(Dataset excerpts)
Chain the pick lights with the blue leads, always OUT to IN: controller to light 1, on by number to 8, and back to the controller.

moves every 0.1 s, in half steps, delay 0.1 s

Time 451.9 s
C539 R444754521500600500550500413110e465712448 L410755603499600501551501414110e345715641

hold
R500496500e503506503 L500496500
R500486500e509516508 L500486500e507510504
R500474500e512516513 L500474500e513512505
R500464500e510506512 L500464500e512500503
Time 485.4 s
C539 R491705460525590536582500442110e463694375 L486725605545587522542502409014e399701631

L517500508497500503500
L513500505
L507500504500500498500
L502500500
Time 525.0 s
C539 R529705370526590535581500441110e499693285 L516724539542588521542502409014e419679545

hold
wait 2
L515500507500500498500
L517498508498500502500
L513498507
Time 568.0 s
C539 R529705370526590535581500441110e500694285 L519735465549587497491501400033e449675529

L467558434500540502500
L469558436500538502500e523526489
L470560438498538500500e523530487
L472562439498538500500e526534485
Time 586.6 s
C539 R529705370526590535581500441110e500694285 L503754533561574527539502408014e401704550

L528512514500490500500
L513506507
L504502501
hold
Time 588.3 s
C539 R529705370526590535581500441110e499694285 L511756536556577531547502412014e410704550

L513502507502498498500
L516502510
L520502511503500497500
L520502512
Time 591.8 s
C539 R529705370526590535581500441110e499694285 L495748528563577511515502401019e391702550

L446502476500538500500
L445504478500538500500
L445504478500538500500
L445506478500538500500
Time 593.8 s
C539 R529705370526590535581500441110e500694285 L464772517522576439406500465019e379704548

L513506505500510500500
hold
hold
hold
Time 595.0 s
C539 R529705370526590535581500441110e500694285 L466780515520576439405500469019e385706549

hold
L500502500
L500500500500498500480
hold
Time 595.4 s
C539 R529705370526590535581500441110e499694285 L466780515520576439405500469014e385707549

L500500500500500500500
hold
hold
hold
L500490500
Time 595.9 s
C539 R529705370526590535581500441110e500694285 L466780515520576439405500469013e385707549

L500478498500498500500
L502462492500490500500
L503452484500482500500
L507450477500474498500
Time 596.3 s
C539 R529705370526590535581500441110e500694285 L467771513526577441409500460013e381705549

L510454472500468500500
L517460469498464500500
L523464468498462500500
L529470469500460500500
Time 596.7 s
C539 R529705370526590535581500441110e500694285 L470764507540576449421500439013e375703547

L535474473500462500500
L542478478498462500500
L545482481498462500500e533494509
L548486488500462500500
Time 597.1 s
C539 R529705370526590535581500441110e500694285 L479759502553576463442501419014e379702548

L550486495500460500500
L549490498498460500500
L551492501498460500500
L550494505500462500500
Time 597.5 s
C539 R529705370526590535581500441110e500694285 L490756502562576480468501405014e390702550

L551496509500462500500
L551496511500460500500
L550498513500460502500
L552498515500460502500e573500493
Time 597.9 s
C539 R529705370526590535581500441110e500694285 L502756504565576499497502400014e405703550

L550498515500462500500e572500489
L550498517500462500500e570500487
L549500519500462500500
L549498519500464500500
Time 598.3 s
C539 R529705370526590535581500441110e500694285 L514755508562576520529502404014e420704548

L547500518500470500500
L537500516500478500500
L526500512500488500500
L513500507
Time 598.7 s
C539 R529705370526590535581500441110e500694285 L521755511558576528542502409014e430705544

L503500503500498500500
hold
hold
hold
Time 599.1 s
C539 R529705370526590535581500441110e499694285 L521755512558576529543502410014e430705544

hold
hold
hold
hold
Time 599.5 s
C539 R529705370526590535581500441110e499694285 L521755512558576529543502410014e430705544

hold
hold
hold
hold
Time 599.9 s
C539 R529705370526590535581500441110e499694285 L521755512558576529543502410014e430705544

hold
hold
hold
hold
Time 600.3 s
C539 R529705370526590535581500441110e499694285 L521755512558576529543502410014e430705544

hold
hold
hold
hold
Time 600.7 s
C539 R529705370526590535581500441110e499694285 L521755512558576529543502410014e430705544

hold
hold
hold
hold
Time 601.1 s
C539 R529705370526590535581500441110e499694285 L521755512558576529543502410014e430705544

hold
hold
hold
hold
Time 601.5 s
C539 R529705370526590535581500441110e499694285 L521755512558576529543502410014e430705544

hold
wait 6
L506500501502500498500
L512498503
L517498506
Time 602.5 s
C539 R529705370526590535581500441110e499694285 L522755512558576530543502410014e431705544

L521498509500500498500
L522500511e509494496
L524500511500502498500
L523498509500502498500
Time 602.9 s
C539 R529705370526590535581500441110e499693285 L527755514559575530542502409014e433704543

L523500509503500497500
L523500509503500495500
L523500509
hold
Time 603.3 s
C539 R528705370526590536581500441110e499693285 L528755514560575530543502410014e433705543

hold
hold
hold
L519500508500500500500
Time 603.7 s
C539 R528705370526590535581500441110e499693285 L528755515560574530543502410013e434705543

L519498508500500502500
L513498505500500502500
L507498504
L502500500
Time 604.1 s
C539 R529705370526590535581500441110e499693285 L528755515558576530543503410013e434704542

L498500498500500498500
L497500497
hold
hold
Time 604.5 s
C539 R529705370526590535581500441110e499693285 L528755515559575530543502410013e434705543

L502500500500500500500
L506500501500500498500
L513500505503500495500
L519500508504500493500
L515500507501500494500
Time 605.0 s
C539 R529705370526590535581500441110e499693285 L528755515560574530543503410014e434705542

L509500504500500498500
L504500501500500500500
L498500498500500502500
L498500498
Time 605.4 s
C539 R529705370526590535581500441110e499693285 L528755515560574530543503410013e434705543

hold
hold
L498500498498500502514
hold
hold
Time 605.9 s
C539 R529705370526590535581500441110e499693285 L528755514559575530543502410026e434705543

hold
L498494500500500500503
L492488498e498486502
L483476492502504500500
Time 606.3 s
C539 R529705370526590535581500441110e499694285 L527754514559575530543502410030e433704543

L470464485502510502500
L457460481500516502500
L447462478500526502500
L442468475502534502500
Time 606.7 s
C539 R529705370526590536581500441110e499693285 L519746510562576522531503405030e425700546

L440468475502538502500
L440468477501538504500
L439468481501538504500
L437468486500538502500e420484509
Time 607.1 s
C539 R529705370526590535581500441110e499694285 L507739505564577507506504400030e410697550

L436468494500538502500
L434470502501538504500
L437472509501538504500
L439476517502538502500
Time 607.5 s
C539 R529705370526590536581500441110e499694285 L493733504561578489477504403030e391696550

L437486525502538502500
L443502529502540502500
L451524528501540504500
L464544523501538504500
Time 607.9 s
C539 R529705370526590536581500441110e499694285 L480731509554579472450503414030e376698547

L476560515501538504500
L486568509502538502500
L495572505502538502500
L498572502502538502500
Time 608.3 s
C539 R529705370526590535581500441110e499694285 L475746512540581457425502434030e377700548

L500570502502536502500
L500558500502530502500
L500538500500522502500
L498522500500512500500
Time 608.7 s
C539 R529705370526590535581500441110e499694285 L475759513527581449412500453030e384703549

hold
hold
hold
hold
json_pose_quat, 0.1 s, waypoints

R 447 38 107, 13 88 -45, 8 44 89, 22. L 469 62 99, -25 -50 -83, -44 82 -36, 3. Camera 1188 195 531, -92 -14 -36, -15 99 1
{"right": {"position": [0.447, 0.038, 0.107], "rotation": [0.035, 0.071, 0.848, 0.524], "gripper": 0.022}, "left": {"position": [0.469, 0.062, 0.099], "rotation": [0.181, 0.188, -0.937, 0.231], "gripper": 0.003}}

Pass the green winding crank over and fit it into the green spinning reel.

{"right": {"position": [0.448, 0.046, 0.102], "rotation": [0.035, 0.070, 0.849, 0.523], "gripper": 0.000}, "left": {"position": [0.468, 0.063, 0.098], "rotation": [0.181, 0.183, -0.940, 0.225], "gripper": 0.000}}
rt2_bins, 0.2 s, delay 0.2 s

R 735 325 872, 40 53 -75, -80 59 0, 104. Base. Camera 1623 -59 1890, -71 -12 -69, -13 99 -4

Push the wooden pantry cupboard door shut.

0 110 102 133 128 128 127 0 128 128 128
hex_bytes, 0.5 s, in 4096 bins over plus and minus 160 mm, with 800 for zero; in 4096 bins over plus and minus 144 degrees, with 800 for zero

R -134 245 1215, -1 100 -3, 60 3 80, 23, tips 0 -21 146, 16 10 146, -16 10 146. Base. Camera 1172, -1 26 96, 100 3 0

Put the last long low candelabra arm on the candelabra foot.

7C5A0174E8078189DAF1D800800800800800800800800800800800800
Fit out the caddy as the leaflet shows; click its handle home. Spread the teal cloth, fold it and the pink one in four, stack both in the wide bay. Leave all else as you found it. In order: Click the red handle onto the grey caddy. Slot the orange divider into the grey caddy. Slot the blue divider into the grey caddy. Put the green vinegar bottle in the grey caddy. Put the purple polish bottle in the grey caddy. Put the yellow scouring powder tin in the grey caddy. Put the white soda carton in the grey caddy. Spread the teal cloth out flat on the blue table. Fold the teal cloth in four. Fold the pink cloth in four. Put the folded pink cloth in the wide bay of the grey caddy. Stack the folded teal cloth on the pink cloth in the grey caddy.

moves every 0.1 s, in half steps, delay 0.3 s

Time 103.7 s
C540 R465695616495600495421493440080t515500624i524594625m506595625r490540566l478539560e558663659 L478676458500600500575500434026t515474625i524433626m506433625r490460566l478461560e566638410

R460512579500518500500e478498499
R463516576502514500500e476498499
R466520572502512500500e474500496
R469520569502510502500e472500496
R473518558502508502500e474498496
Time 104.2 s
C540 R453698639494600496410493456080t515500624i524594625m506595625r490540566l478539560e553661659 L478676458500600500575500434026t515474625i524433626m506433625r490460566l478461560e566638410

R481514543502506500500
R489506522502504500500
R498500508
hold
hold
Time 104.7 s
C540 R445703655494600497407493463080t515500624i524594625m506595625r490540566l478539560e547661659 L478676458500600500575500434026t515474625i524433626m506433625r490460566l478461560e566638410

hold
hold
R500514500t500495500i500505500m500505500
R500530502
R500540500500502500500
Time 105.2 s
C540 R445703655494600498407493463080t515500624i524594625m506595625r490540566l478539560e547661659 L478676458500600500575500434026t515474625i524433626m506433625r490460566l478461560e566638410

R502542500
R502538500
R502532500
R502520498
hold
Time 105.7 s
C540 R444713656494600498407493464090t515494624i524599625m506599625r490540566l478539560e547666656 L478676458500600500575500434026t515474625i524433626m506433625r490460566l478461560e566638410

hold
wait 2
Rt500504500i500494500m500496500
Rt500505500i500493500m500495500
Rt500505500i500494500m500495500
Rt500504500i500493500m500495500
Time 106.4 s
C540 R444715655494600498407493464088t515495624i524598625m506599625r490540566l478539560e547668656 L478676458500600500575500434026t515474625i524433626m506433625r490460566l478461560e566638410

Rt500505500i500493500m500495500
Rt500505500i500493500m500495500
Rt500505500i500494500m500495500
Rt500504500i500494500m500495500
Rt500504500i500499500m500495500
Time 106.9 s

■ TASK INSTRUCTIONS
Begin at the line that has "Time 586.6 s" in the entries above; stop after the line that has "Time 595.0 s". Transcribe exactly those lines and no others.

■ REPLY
Time 586.6 s
C539 R529705370526590535581500441110e500694285 L503754533561574527539502408014e401704550

L528512514500490500500
L513506507
L504502501
hold
Time 588.3 s
C539 R529705370526590535581500441110e499694285 L511756536556577531547502412014e410704550

L513502507502498498500
L516502510
L520502511503500497500
L520502512
Time 591.8 s
C539 R529705370526590535581500441110e499694285 L495748528563577511515502401019e391702550

L446502476500538500500
L445504478500538500500
L445504478500538500500
L445506478500538500500
Time 593.8 s
C539 R529705370526590535581500441110e500694285 L464772517522576439406500465019e379704548

L513506505500510500500
hold
hold
hold
Time 595.0 s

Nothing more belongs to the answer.